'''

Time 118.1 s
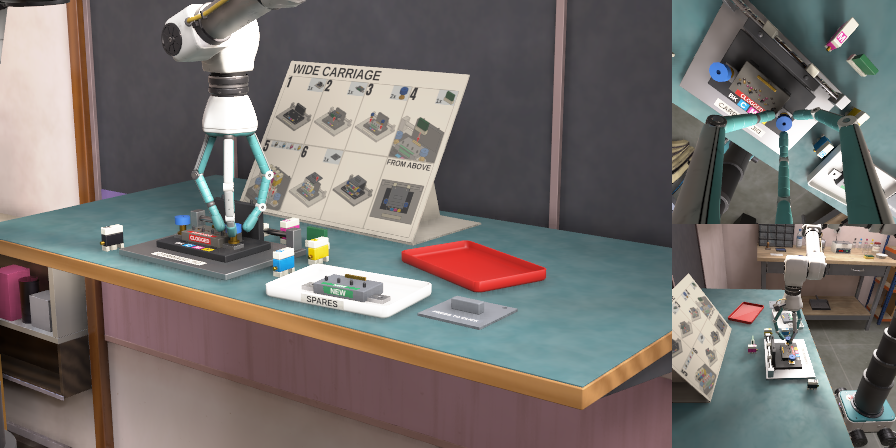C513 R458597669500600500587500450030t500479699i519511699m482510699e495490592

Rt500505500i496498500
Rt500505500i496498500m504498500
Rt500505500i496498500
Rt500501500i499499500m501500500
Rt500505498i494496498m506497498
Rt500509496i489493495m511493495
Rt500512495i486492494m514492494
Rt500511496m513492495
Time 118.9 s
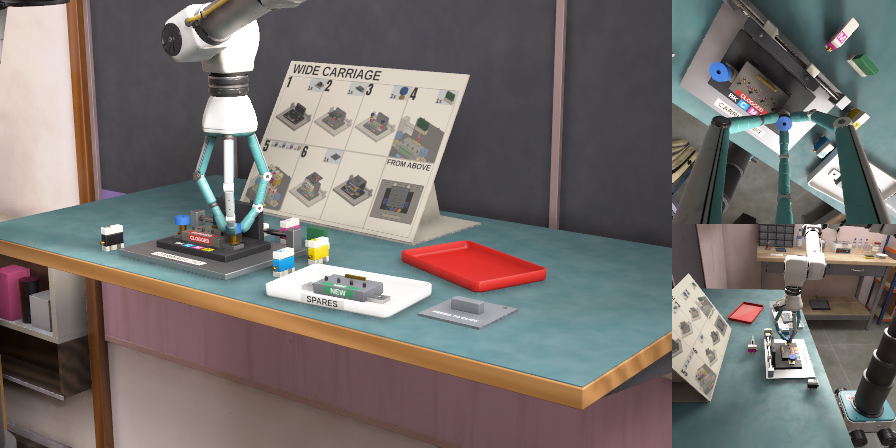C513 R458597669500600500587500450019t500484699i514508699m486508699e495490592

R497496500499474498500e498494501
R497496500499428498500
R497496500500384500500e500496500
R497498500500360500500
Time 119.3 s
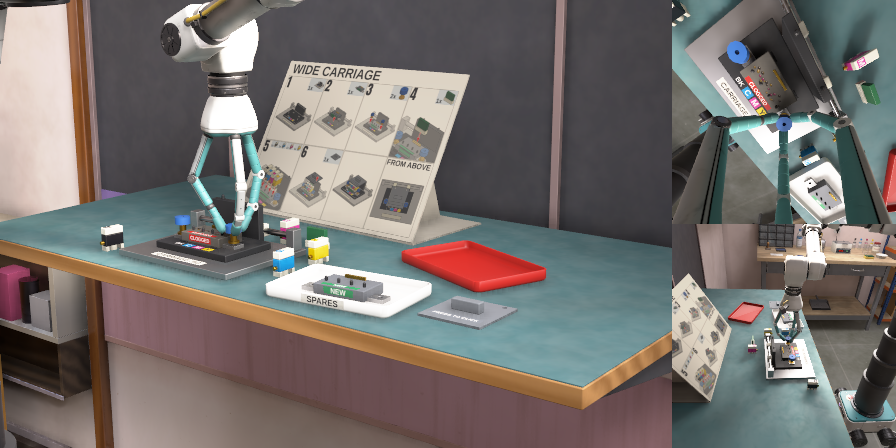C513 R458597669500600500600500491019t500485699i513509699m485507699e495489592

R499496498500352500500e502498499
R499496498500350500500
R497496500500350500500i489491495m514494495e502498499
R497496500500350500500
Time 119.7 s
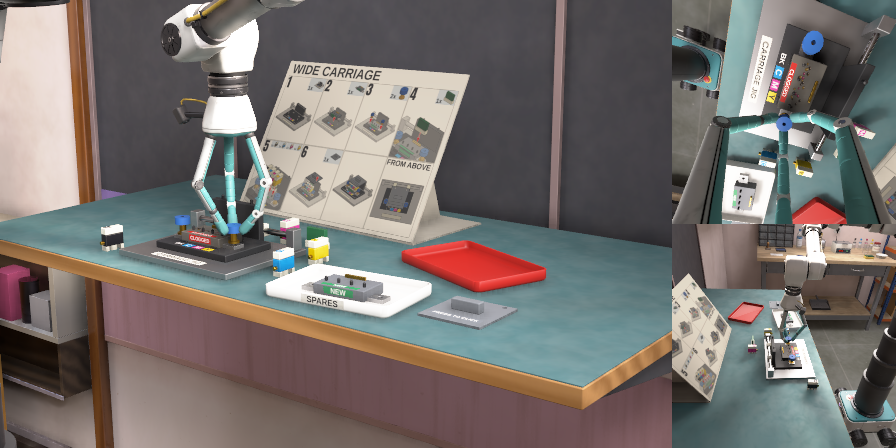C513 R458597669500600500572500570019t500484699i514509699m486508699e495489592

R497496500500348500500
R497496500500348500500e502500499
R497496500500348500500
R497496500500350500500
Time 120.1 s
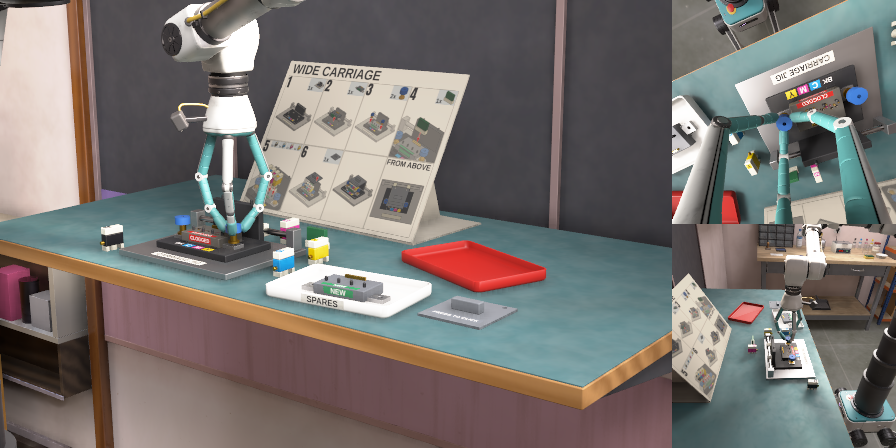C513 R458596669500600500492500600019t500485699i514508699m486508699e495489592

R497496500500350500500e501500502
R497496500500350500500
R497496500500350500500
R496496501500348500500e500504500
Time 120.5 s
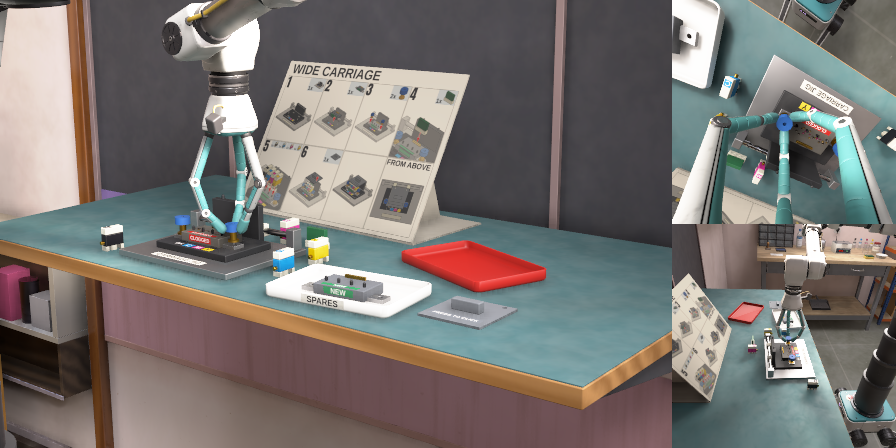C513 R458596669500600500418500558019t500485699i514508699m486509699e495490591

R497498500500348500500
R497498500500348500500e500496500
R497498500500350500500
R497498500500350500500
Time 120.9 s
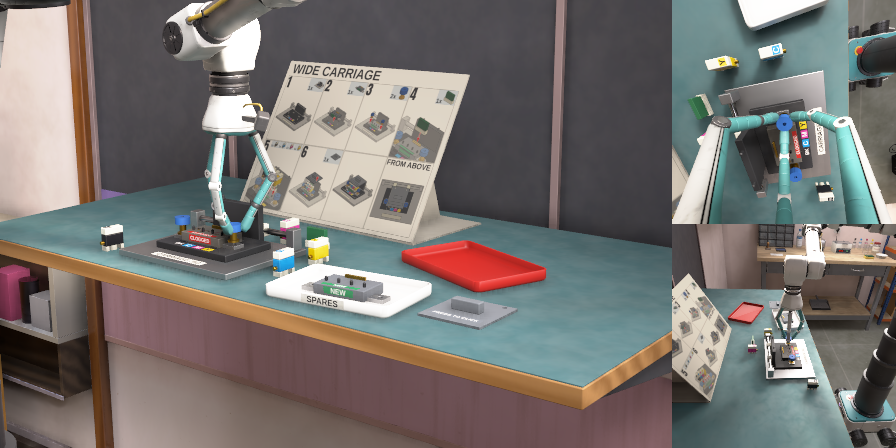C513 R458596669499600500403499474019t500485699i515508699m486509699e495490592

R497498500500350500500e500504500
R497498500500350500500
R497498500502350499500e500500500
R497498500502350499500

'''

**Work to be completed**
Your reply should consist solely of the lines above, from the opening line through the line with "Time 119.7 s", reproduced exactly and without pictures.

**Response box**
Time 118.1 s
C513 R458597669500600500587500450030t500479699i519511699m482510699e495490592

Rt500505500i496498500
Rt500505500i496498500m504498500
Rt500505500i496498500
Rt500501500i499499500m501500500
Rt500505498i494496498m506497498
Rt500509496i489493495m511493495
Rt500512495i486492494m514492494
Rt500511496m513492495
Time 118.9 s
C513 R458597669500600500587500450019t500484699i514508699m486508699e495490592

R497496500499474498500e498494501
R497496500499428498500
R497496500500384500500e500496500
R497498500500360500500
Time 119.3 s
C513 R458597669500600500600500491019t500485699i513509699m485507699e495489592

R499496498500352500500e502498499
R499496498500350500500
R497496500500350500500i489491495m514494495e502498499
R497496500500350500500
Time 119.7 s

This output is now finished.